Police got a warrant to search Mr Fawthrop's [(2002 Ont CA) 166 C.C.C. (3d) 97, 4 C.R. (6th) 52] residence for several photographs. They found large quantities of child porn, which they seized. Because there wasn't enough evidence to show that they located this material inadvertently, the court excluded it.
Spindloe
– useful review of plain view doctrine.
An officer at a traffic stop using a high-power flashlight to look into
tinted windows does not see what is in "plain view" Grunwald,
2010 BCCA 288; or the officer may check for risks to his or her safety.
Diamond,
2015 NLCA 60 affirmed 2016
SCC 46.
Knocking at the door of a private residence for the purposes of sniffing the air in the residence for the presence of drugs is a warrantless search. Evans [1996] 1 S.C.R. 8 (S.C.C.).
Going into a residence for the purposes of arrest requires a warrant. Feeney, [1997] 2 S.C.R. 13 (S.C.C.).
Knocking at the door for the purposes of communicating with the occupants about an investigation is not a search. LeClaire , 2005 NSCA 165 (N.S.C.A.)
Police were investigating an alleged shooting in Mr Duong's 2002 BCCA 43 neighborhood. When they knocked on his door, they smelled growing marijuana. This was not an unlawful search.

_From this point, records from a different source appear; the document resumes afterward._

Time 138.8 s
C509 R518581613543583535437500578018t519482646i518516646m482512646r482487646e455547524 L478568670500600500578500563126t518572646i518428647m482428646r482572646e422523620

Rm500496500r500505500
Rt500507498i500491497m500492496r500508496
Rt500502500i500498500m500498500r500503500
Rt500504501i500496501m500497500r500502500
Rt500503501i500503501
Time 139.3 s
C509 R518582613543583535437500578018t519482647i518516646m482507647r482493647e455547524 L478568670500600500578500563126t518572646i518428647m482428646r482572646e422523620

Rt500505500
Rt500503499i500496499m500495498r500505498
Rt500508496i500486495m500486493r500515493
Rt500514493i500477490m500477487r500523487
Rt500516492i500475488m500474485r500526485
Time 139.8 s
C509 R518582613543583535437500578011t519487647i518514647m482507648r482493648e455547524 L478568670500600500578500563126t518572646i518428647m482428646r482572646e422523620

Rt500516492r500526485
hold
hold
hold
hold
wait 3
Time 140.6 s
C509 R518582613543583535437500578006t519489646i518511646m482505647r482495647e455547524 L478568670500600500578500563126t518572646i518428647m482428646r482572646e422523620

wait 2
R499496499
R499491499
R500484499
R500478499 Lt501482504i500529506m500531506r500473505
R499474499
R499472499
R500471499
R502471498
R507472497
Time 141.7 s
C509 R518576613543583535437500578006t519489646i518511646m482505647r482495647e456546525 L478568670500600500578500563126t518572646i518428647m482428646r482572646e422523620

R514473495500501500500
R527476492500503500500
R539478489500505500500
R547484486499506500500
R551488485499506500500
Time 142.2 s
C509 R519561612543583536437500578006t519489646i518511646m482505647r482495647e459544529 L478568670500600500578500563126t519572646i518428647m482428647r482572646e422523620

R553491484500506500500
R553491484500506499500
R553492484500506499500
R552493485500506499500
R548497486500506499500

Stepping onto a driveway to investigate an allegation of an impaired driver in a car parked on that driveway was found not to exceed the implied invitation onto property. But the court found also that such an implied licence can be withdrawn by asking the police officer to leave. R. v. Lotozky 2006 Ont C.A. Similarly, knocking on the door of a residence (Fowler 2006 NBCA 90) to make inquiries about a criminal offence seems to differ from knocking on a front door for the purposes of collecting the smell of marijuana against the occupants. Evans
Cst MacDonald got a report of a possible impaired driver, and found a car matching the report. He tried to pull it over, but the driver, Mr Halloran 2007 BCSC 1425 kept going until he got to his driveway. Then he tried to walk into his house before the officer stopped him. Was the officer allowed onto his property, or was Mr Halloran "home free"? The court found that the fact that the driver did not stop when signalled to do so vitiated his expectation of privacy on his property. The judge didn't say wether the officer would have been justified in following the suspect into his house.